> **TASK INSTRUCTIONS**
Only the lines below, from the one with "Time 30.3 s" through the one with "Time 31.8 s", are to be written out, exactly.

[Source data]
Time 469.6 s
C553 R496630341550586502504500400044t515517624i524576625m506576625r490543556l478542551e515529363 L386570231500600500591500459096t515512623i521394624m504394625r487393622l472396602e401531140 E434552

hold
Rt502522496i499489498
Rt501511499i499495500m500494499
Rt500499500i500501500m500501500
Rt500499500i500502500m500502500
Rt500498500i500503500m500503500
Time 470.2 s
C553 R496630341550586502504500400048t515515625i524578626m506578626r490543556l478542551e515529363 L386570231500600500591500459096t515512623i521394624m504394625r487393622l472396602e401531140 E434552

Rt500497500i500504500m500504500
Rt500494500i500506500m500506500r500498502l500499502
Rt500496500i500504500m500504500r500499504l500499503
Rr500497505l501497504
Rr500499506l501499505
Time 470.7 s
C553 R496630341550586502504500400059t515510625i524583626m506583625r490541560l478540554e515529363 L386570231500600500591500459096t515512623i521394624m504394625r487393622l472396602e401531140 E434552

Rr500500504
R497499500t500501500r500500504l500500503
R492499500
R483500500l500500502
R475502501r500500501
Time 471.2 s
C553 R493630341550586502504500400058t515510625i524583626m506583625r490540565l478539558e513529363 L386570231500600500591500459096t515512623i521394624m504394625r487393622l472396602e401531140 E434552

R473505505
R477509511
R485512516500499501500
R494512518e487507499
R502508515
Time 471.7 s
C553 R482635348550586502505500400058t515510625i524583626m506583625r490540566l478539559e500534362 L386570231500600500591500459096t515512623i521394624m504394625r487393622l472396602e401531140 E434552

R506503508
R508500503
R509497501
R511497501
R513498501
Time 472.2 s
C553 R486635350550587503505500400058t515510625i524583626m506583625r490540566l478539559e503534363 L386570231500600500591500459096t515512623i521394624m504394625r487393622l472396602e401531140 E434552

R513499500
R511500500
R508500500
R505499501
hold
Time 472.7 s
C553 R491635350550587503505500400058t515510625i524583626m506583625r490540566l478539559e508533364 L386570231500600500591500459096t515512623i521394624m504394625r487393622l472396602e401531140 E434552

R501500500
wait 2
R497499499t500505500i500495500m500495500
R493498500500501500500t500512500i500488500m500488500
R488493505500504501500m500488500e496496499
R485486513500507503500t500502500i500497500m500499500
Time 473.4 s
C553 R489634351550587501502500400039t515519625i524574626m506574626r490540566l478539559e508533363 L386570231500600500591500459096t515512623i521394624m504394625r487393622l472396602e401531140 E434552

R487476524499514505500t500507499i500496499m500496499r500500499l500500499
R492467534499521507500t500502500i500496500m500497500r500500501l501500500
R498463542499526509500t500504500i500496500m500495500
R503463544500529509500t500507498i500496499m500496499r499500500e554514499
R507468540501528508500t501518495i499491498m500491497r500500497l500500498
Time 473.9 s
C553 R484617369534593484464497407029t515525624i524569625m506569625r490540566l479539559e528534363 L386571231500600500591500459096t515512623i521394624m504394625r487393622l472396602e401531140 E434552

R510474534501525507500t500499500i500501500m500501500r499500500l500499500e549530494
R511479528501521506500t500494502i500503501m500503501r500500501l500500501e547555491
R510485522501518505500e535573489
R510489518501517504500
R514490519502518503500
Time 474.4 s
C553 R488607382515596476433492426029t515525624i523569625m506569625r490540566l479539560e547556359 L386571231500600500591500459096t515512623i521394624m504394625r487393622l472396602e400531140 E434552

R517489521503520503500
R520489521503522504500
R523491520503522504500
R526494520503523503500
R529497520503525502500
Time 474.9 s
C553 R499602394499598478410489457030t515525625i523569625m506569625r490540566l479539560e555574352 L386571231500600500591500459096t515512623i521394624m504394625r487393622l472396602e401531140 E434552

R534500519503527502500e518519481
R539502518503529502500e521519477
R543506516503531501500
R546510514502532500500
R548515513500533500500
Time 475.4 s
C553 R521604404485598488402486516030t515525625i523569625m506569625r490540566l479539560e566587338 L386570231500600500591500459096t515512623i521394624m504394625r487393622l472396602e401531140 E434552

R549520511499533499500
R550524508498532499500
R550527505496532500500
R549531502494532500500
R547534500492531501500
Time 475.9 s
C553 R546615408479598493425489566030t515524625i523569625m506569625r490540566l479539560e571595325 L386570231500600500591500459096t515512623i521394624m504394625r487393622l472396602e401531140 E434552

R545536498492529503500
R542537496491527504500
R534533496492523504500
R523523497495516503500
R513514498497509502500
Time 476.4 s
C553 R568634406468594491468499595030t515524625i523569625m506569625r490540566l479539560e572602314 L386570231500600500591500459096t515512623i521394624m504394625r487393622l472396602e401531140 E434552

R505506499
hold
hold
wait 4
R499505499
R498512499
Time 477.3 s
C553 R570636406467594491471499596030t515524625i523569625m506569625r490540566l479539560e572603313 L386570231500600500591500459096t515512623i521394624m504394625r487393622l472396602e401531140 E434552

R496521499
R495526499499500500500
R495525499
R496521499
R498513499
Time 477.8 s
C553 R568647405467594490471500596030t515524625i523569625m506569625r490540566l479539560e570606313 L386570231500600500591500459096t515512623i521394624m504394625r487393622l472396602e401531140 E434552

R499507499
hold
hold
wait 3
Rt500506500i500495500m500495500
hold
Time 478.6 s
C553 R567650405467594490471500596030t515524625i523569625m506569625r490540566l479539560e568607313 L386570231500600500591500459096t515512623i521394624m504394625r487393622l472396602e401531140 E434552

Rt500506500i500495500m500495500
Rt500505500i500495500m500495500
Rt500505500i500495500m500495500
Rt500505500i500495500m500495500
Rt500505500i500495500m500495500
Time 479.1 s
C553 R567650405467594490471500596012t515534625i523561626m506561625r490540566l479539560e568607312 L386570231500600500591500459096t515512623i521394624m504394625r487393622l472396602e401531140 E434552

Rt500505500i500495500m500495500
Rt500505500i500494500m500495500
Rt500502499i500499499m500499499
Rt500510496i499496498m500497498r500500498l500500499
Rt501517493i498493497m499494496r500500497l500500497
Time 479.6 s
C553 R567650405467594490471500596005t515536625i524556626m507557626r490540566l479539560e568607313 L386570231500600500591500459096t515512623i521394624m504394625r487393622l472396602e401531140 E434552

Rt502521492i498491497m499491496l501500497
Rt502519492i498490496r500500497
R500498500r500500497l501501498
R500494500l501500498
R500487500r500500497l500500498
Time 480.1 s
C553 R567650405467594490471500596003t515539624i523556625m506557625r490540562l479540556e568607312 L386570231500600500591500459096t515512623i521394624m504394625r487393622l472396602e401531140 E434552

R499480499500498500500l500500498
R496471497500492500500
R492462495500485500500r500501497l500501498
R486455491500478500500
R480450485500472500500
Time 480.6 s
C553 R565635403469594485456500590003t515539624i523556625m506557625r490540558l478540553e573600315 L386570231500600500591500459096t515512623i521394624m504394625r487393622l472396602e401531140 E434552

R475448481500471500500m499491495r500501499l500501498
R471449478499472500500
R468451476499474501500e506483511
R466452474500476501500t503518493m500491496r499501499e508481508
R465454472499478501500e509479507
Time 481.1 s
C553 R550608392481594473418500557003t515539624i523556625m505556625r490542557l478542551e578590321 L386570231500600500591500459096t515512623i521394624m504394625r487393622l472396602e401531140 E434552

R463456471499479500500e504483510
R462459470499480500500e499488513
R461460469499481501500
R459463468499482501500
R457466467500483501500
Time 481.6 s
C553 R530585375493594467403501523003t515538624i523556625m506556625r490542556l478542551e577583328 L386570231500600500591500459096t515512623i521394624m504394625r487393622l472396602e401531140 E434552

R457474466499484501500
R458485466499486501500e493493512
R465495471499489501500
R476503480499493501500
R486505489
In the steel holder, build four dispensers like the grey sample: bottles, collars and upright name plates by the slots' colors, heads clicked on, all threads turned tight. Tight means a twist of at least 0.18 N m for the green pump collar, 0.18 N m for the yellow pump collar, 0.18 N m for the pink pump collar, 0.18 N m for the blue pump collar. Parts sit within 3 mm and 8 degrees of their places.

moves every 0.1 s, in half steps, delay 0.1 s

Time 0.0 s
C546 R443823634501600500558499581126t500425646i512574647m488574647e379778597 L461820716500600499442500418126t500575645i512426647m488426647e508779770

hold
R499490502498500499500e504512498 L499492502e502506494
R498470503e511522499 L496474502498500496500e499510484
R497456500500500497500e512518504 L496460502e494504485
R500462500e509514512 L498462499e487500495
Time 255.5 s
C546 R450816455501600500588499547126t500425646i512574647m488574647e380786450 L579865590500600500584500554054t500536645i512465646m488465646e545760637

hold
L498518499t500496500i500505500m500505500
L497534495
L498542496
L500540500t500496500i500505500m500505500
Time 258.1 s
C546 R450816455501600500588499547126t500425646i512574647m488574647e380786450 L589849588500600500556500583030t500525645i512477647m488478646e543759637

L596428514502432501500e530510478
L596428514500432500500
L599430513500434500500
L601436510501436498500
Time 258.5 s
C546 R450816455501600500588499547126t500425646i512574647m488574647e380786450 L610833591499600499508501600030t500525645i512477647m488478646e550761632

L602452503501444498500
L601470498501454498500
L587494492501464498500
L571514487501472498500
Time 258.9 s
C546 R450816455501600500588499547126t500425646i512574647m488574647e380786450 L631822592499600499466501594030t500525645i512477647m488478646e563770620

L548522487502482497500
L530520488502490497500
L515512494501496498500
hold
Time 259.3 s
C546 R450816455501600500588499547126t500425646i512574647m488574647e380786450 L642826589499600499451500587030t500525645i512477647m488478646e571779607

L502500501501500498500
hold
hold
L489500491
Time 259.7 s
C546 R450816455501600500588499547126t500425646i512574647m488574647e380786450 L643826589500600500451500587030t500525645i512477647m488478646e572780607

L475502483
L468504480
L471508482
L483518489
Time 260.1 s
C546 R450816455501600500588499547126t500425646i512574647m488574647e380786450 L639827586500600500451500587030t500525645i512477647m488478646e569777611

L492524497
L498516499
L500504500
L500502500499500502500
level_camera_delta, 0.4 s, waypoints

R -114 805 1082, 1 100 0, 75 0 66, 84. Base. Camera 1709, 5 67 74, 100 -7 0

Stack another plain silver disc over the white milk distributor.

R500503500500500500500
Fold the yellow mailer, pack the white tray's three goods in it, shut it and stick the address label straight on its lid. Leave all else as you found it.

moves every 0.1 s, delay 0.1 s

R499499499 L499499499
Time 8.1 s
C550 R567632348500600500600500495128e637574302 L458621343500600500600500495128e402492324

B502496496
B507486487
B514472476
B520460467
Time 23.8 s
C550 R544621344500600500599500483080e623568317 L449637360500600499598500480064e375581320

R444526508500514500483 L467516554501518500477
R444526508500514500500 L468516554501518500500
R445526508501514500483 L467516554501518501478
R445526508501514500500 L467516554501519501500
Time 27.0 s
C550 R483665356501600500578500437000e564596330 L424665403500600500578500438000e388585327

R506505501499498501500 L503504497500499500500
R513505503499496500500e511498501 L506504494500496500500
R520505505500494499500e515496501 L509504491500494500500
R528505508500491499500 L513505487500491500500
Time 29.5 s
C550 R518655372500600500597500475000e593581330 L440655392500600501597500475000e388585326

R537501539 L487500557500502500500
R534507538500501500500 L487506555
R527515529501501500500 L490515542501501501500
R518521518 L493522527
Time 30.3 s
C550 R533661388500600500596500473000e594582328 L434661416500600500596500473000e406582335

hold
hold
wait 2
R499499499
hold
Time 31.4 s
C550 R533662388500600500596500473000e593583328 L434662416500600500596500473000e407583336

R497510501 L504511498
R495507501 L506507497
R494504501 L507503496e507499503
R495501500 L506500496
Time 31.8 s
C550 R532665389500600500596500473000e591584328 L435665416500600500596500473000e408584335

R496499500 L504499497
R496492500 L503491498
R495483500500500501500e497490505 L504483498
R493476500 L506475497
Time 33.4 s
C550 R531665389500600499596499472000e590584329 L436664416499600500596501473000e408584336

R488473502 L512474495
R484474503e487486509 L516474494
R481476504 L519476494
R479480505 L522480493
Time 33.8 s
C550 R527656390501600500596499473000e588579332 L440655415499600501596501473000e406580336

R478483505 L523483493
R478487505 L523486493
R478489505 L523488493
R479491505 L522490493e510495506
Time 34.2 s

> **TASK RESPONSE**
Time 30.3 s
C550 R533661388500600500596500473000e594582328 L434661416500600500596500473000e406582335

hold
hold
wait 2
R499499499
hold
Time 31.4 s
C550 R533662388500600500596500473000e593583328 L434662416500600500596500473000e407583336

R497510501 L504511498
R495507501 L506507497
R494504501 L507503496e507499503
R495501500 L506500496
Time 31.8 s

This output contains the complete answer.